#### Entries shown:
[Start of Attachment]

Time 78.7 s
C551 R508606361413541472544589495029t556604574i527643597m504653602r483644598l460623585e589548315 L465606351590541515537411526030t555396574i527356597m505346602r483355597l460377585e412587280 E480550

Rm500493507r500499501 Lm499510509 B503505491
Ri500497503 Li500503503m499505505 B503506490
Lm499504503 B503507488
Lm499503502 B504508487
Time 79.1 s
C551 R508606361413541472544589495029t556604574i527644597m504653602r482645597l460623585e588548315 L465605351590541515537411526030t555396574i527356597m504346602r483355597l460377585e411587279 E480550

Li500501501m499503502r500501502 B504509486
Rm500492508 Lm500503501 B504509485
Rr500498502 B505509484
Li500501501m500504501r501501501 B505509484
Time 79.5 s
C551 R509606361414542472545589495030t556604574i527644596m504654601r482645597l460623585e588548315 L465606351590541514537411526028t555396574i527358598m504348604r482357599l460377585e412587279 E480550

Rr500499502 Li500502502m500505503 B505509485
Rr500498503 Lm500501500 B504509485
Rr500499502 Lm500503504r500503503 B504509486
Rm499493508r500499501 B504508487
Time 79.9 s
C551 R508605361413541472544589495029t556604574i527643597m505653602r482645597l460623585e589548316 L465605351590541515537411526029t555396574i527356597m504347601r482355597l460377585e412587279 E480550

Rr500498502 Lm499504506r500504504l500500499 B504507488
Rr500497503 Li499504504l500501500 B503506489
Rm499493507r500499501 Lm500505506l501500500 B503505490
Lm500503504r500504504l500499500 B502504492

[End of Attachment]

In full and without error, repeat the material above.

Time 78.7 s
C551 R508606361413541472544589495029t556604574i527643597m504653602r483644598l460623585e589548315 L465606351590541515537411526030t555396574i527356597m505346602r483355597l460377585e412587280 E480550

Rm500493507r500499501 Lm499510509 B503505491
Ri500497503 Li500503503m499505505 B503506490
Lm499504503 B503507488
Lm499503502 B504508487
Time 79.1 s
C551 R508606361413541472544589495029t556604574i527644597m504653602r482645597l460623585e588548315 L465605351590541515537411526030t555396574i527356597m504346602r483355597l460377585e411587279 E480550

Li500501501m499503502r500501502 B504509486
Rm500492508 Lm500503501 B504509485
Rr500498502 B505509484
Li500501501m500504501r501501501 B505509484
Time 79.5 s
C551 R509606361414542472545589495030t556604574i527644596m504654601r482645597l460623585e588548315 L465606351590541514537411526028t555396574i527358598m504348604r482357599l460377585e412587279 E480550

Rr500499502 Li500502502m500505503 B505509485
Rr500498503 Lm500501500 B504509485
Rr500499502 Lm500503504r500503503 B504509486
Rm499493508r500499501 B504508487
Time 79.9 s
C551 R508605361413541472544589495029t556604574i527643597m505653602r482645597l460623585e589548316 L465605351590541515537411526029t555396574i527356597m504347601r482355597l460377585e412587279 E480550

Rr500498502 Lm499504506r500504504l500500499 B504507488
Rr500497503 Li499504504l500501500 B503506489
Rm499493507r500499501 Lm500505506l501500500 B503505490
Lm500503504r500504504l500499500 B502504492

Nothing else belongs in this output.